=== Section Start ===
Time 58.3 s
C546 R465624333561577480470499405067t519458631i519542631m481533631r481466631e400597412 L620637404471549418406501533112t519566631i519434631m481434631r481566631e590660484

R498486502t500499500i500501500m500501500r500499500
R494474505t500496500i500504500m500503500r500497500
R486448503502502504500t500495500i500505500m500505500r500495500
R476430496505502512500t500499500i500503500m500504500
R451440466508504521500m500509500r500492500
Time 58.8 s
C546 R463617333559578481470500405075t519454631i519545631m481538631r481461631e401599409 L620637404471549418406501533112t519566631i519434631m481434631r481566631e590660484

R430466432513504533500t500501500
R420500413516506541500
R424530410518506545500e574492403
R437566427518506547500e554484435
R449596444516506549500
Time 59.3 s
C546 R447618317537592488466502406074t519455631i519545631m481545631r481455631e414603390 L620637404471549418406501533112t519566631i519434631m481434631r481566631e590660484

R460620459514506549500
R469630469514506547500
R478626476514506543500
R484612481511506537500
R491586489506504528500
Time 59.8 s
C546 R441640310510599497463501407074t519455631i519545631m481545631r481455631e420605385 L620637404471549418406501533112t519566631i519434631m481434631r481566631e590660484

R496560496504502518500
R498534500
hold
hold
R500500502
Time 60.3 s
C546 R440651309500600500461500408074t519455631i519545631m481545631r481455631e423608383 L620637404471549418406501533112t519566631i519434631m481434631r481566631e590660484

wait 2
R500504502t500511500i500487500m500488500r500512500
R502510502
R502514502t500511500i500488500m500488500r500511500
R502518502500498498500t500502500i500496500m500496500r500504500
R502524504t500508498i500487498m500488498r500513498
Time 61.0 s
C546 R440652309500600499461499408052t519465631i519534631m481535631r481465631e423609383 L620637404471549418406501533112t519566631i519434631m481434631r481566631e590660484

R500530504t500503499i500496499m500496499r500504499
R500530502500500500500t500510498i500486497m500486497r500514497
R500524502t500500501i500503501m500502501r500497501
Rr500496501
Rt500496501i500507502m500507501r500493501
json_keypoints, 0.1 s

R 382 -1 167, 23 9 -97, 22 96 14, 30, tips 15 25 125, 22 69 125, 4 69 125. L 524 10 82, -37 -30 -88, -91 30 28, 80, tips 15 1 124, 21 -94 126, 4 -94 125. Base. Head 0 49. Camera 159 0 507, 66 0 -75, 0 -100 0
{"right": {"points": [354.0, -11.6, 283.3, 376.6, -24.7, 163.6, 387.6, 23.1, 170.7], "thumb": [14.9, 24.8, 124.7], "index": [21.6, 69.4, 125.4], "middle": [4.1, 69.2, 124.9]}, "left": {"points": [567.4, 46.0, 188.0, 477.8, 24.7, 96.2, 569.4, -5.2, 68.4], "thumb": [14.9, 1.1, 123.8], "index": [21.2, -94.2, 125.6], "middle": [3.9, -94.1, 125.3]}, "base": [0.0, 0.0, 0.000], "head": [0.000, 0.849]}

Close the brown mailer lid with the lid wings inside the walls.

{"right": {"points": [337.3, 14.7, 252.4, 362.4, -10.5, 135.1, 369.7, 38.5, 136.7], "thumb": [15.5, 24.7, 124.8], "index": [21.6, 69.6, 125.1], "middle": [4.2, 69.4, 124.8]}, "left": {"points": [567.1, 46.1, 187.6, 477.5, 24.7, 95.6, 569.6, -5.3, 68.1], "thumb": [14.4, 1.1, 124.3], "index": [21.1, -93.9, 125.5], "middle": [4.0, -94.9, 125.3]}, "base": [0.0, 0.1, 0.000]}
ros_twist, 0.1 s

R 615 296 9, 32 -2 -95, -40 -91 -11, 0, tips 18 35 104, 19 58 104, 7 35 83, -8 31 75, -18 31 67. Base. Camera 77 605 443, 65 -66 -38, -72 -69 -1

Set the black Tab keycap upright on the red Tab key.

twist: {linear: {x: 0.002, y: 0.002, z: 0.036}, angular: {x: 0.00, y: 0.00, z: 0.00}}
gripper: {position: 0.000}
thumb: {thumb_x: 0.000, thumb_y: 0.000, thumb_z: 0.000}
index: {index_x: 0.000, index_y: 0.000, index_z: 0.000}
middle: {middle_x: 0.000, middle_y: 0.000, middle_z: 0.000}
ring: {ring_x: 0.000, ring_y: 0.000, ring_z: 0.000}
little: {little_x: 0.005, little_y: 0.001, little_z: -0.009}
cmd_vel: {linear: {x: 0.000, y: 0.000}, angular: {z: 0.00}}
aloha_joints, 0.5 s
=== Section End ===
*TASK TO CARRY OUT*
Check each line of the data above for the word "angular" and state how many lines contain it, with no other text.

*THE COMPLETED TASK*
2